- Born: May 23, 1976 (age 50) Kumamoto Prefecture, Japan
- Occupation: Manga artist
- Writing career
- Period: 1998–present
- Notable works: Hotarubi no Mori e Natsume's Book of Friends

= Yuki Midorikawa =

Japanese manga artist (born 1976)

Yuki Midorikawa (緑川ゆき, Midorikawa Yuki) is a Japanese manga artist.

She is primarily known for her shōjo manga works in the magazines LaLa and LaLa DX, published by Hakusensha.

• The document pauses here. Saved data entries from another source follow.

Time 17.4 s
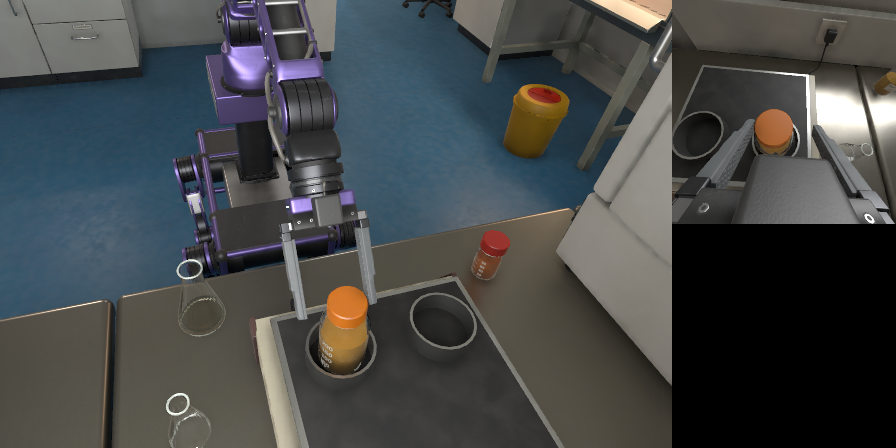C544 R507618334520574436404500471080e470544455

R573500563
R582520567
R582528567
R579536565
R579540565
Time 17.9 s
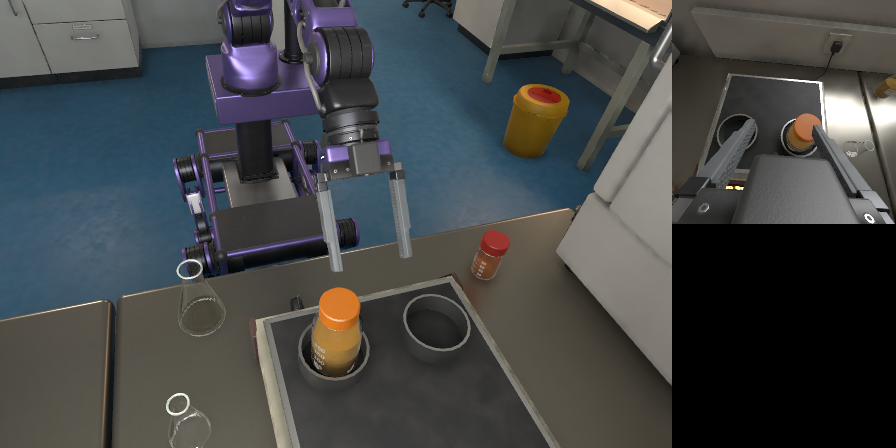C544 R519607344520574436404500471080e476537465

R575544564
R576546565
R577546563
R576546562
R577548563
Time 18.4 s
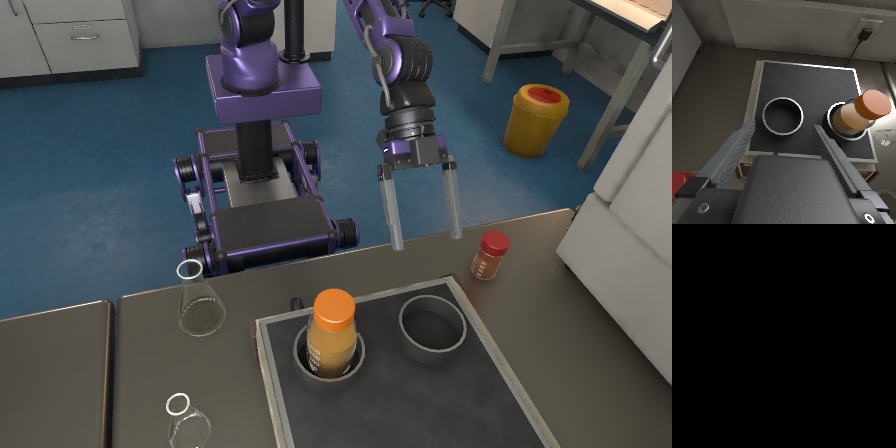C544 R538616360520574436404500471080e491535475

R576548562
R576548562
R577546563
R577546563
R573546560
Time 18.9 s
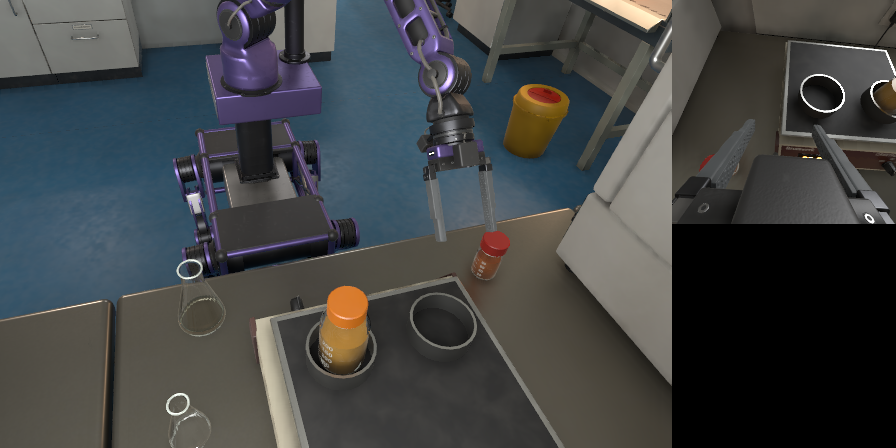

Her most successful works have been Hotarubi no Mori e, which received a film adaptation in 2011 and Natsume's Book of Friends, which has been made into an anime series that aired for seven seasons (2008–2024). The manga has sold over 5 million copies by the release of its 12th volume.

==Awards==
- In 1998, she won the 18th "LMG Fresh Debut" award for her debut work Coffee Hirari.
- In 2000, she won an award by Hakusensha (白泉社アテナ新人大賞デビュー優秀者賞) for Akaku Saku Koe.

==Manga works==
- Coffee Hirari (珈琲ひらり, Kōhī Hirari) [November 1998], LaLa DX
- Akaku Saku Koe (あかく咲く声)	[1998–2000], LaLa, LaLa DX, 3 volumes total
- Hana Oi Bito (花追い人) [2001], LaLa, 3 episodes, no volume publication
- Atsui Hibi (アツイヒビ) [2001], LaLa DX, also published as a tanpenshū of the same name
- Hotarubi no Mori e (蛍火の杜へ, lit. Into the Forest of Fireflies' Light) [July 2002], LaLa DX, also published as a tanpenshū of the same name
- Kurukuru Ochiba (くるくる落ち葉, lit. The Falling of Autumn Leaves) [November 2002], LaLa DX, also published as a tanpenshū Hotarubi no Mori e
- Hibi, Fukaku (ひび、深く, lit. Deepening the Scar) [January 2003], LaLa, also published as a tanpenshū Hotarubi no Mori e
- Hanauta Nagaruru (花唄流るる, lit. Overhearing a Flower Song) [April 2003], LaLa, also published as a tanpenshū Hotarubi no Mori e
- Taion no Kakera (体温のかけら) [2003], also published as a tanpenshū Hotarubi no Mori e Tokubetsuhen (蛍火の杜へ 特別編)
- Hi-iro no Isu (緋色の椅子) [2002–2004], LaLa DX, 3 volumes total
- Hoshi mo Mienai (星も見えない) [2005], also published as a tanpenshū Hotarubi no Mori e Tokubetsuhen
- Natsume's Book of Friends (夏目友人帳, Natsume Yūjinchō) [2003, 2005–2018], LaLa DX
  - Natsu ni wa Tameiki o Tsuku (夏にはため息をつく) included in September 2000 issue of LaLa and Natsume Yūjinchō Volume 7
- Aizoban Hotarubi no Mori e (愛蔵版 蛍火の杜へ) [September 2011], published in the tanpenshū Hotarubi no Mori e Tokubetsuhen

==Other media==
In 2011, Hotarubi no Mori e was adapted into an anime film. Natsume's Book of Friends was adapted into an anime television series that ran for seven seasons over sixteen years (2008–2024). A series of original video animation episodes were released simultaneously. A theatrical anime film, Natsume's Book of Friends the Movie: Tied to the Temporal World, was released in 2018. A second theatrical anime film, "Natsume's Book of Friends: The Waking Rock and the Strange Visitor", was released January 16, 2021.